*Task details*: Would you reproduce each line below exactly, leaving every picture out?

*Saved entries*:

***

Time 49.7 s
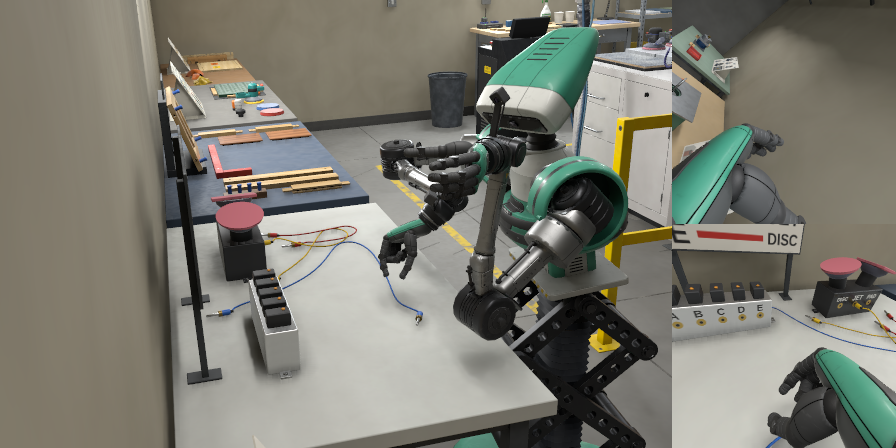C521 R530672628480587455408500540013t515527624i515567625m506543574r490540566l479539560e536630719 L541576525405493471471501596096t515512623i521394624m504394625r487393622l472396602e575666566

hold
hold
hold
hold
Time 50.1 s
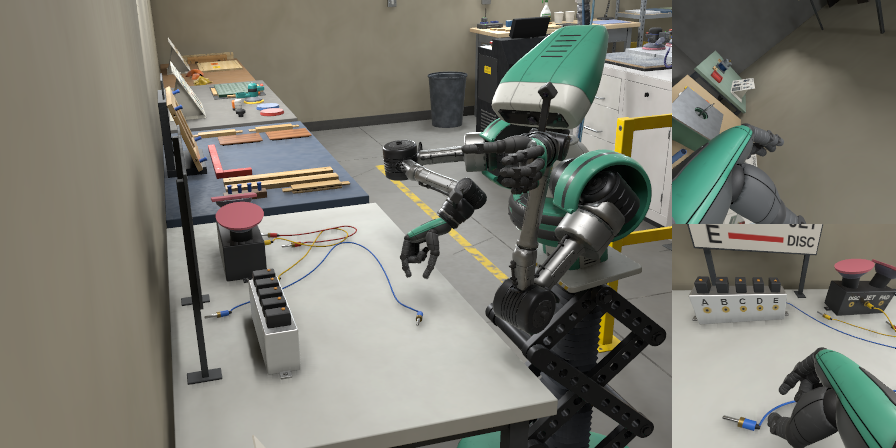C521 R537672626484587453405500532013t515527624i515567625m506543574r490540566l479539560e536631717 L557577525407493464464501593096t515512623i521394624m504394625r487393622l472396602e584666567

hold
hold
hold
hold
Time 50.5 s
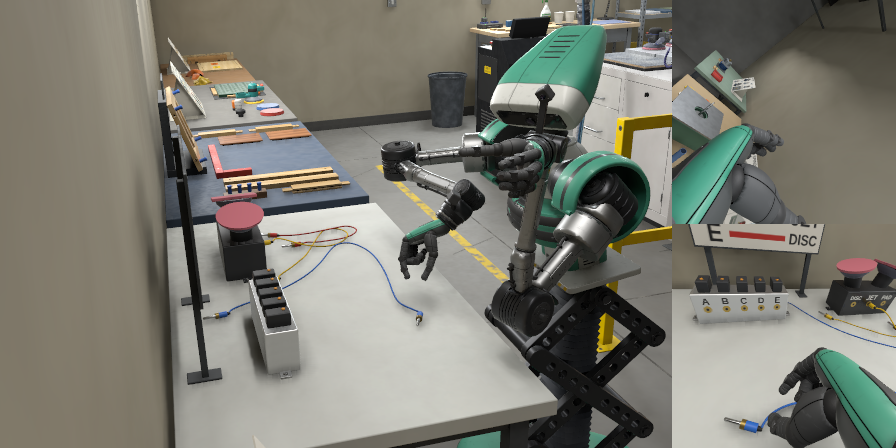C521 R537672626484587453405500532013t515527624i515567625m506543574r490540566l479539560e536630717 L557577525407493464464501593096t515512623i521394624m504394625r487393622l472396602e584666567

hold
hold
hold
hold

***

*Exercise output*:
Time 49.7 s
C521 R530672628480587455408500540013t515527624i515567625m506543574r490540566l479539560e536630719 L541576525405493471471501596096t515512623i521394624m504394625r487393622l472396602e575666566

hold
hold
hold
hold
Time 50.1 s
C521 R537672626484587453405500532013t515527624i515567625m506543574r490540566l479539560e536631717 L557577525407493464464501593096t515512623i521394624m504394625r487393622l472396602e584666567

hold
hold
hold
hold
Time 50.5 s
C521 R537672626484587453405500532013t515527624i515567625m506543574r490540566l479539560e536630717 L557577525407493464464501593096t515512623i521394624m504394625r487393622l472396602e584666567

hold
hold
hold
hold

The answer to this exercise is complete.